Private equity performance fees slammed

Biotech trust Trump benefit may be shortlived

by Val Cipriani, Investors Chronicle, June 18, 2024:

Private equity trusts often have poorly structured performance fees, which can make them ineffective and unfair to shareholders, according to Quilter Cheviot.

The wealth manager criticised how private equity investment trusts set performance fees in a report on governance at alternative investment trusts. It listed a series of principles that fee structures should follow to strike a balance between incentivising the manager and setting a “reasonable” fee for shareholders.

It added that it “is not the norm” that private equity performance fees are structured according to these virtuous principles. “Private equity firms may be unwilling to put different structures in place,” the report added.

These principles include not calculating performance fees just based on a trust’s net asset value (NAV). “This can lead to short-term outcomes and not match the experience of the shareholders,” the report said.

The performance period should also be three to five years, and managers should not be rewarded for unrealised gains. Additional factors at play are the fee’s cap, high watermark (a demarcation point that guarantees that investors do not pay performance fees twice for the same performance) and hurdle rate (which sets the minimum level of performance managers need to achieve to earn the fee).

Because of all these factors, performance fees can be hard to compare for investors and it isn’t easy to get the details on whether trusts adhere to these principles. A common arrangement in private equity is a 20 per cent performance fee on realised gains (‘carried interest’), but there are a number of variations.

For example, Pantheon International (PIN) has a 5 per cent performance fee, which applies when the NAV returns 10 per cent over the high watermark for the year. Seraphim Space (SSIT), a growth capital trust that has recently performed exceptionally well, has a performance fee of 15 per cent over an 8 per cent hurdle, also calculated on the NAV annually.

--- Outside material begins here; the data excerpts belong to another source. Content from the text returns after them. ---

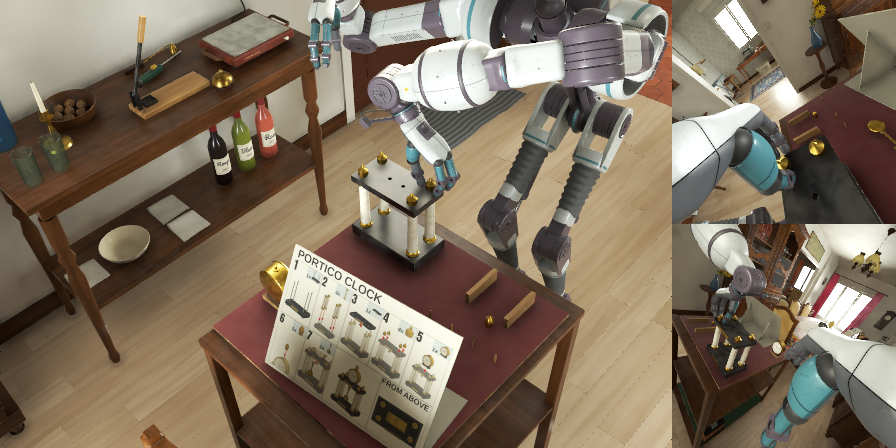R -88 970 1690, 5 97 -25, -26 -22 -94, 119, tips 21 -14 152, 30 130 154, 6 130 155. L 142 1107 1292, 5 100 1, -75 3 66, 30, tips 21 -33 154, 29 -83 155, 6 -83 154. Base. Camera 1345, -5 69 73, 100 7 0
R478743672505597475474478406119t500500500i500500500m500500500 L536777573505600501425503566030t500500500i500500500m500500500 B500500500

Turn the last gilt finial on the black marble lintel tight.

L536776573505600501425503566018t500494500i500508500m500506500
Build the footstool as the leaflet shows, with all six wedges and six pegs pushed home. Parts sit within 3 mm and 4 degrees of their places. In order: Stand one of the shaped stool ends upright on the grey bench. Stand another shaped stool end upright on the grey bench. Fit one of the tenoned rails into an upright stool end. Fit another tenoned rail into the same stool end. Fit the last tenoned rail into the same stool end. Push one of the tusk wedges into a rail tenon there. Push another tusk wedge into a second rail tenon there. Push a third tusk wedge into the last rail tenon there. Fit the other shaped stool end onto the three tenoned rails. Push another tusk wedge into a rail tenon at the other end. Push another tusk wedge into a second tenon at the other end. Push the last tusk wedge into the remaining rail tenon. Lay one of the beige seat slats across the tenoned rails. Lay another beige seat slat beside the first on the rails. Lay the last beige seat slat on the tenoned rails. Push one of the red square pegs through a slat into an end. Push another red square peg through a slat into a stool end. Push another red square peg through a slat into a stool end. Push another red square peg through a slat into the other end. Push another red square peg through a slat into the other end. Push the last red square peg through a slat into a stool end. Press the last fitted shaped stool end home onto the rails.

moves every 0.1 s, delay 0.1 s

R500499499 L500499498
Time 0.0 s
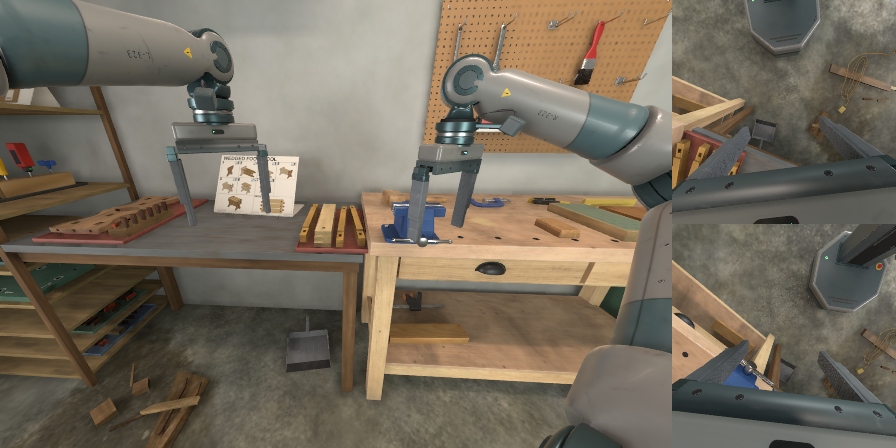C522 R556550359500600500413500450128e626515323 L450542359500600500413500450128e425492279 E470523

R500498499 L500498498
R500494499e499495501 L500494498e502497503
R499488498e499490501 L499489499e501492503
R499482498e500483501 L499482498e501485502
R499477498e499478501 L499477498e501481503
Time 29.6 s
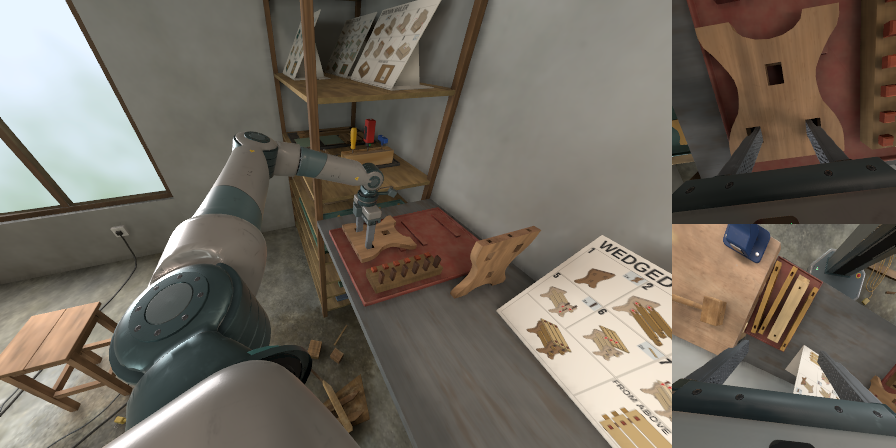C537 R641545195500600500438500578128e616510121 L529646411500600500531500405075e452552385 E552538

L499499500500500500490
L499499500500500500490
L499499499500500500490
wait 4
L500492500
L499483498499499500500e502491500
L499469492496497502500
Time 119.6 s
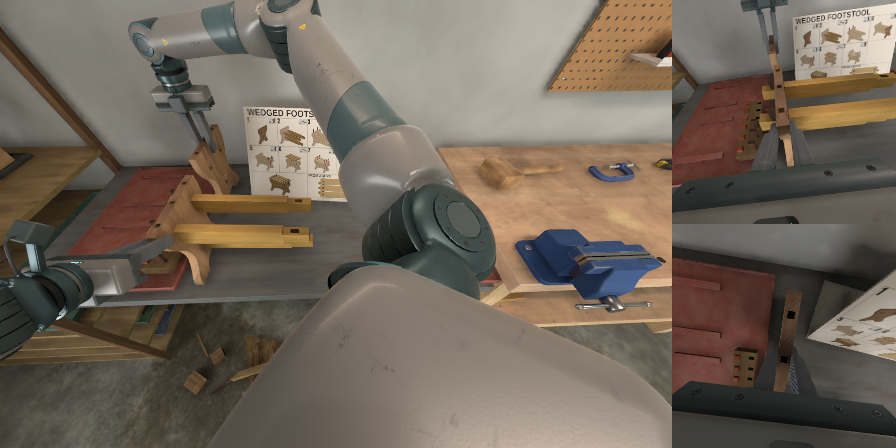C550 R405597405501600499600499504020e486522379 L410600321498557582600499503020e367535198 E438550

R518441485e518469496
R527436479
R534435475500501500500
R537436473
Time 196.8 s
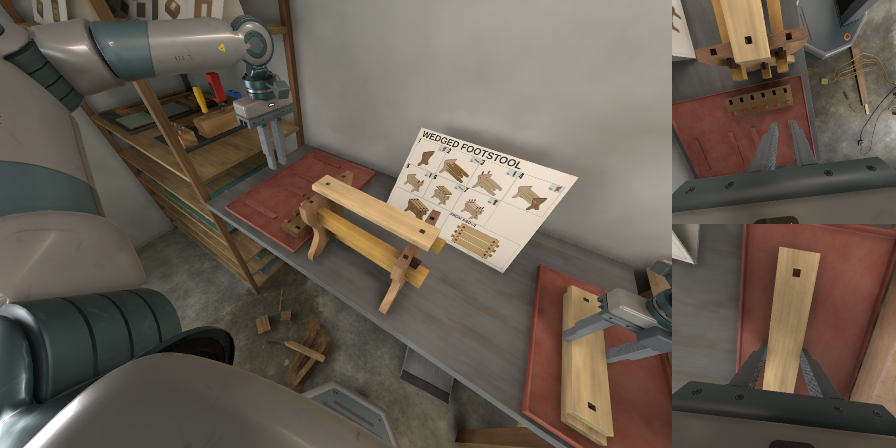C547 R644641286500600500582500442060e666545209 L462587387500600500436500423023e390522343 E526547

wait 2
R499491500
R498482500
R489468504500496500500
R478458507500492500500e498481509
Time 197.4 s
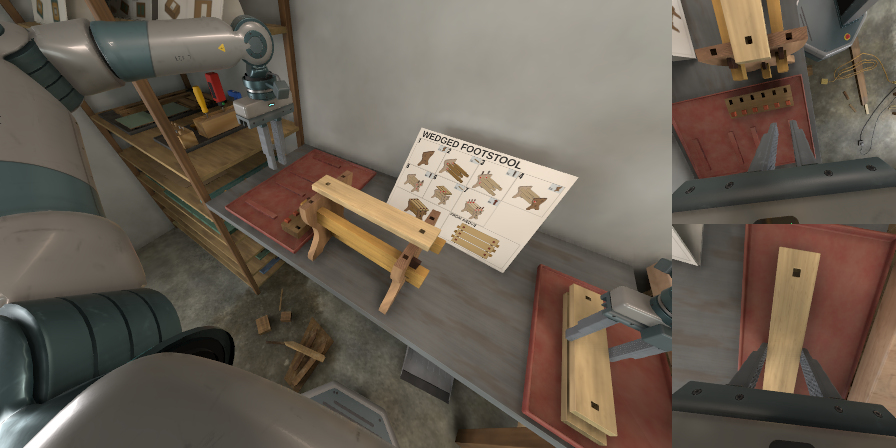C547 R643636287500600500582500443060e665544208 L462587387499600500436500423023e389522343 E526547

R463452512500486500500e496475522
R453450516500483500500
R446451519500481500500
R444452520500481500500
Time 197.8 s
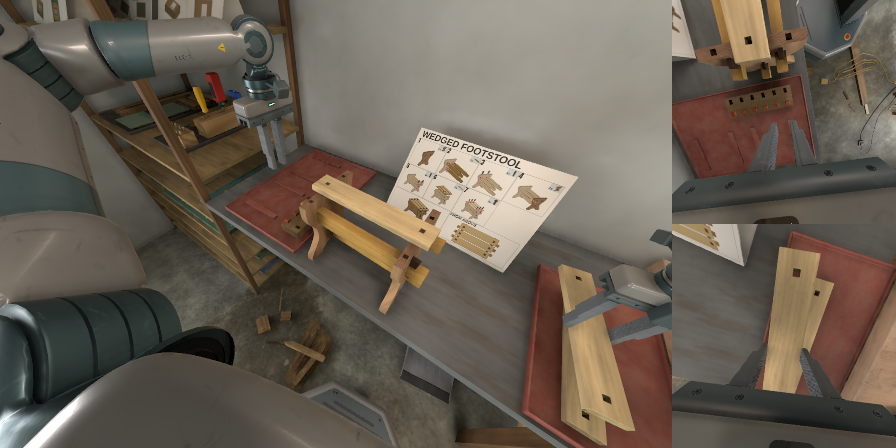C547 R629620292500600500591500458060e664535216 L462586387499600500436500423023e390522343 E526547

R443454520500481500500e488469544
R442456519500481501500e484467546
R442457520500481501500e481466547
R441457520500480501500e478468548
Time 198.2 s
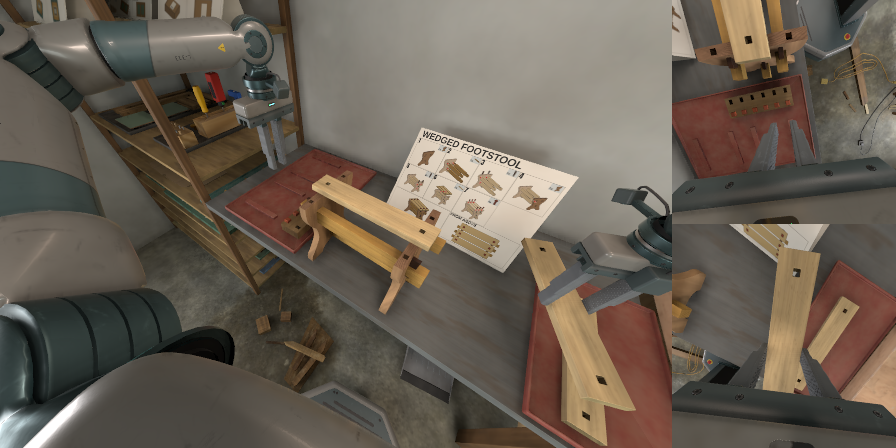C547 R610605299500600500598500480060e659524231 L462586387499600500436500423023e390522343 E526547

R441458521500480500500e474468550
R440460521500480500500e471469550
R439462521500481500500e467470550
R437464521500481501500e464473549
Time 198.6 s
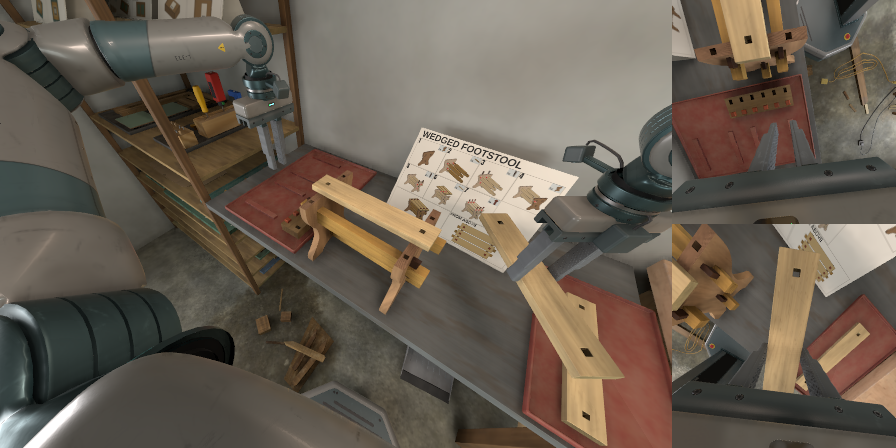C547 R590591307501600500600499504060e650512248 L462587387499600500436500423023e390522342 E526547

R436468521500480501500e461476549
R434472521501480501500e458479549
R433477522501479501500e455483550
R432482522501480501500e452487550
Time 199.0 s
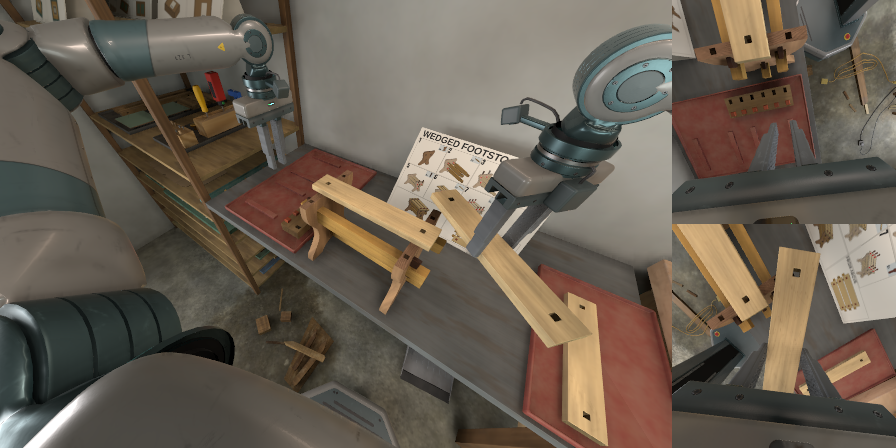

Chrysalis (CHRY) was the most blatant case of a performance fee gone wrong when it paid out £112mn in performance fees to the investment manager based on a surge in valuation between April 2020 and August 2021, just to see its performance plummet soon after.

James Carthew, head of investment companies at QuotedData, said he is in favour of performance fees if they are well-designed, and agreed with some of the principles set out by Quilter Cheviot.